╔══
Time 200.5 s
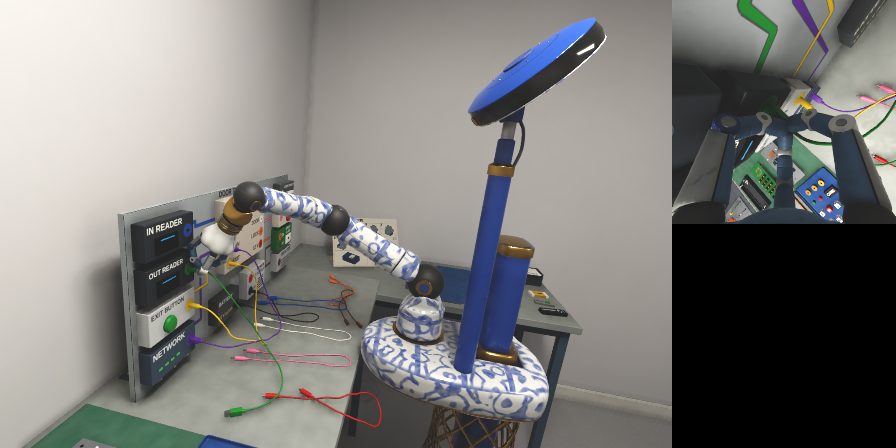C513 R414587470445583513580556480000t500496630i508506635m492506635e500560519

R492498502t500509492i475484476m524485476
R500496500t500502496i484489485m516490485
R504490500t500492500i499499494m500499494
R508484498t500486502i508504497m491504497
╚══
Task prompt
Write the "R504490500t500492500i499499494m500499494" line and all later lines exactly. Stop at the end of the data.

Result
R504490500t500492500i499499494m500499494
R508484498t500486502i508504497m491504497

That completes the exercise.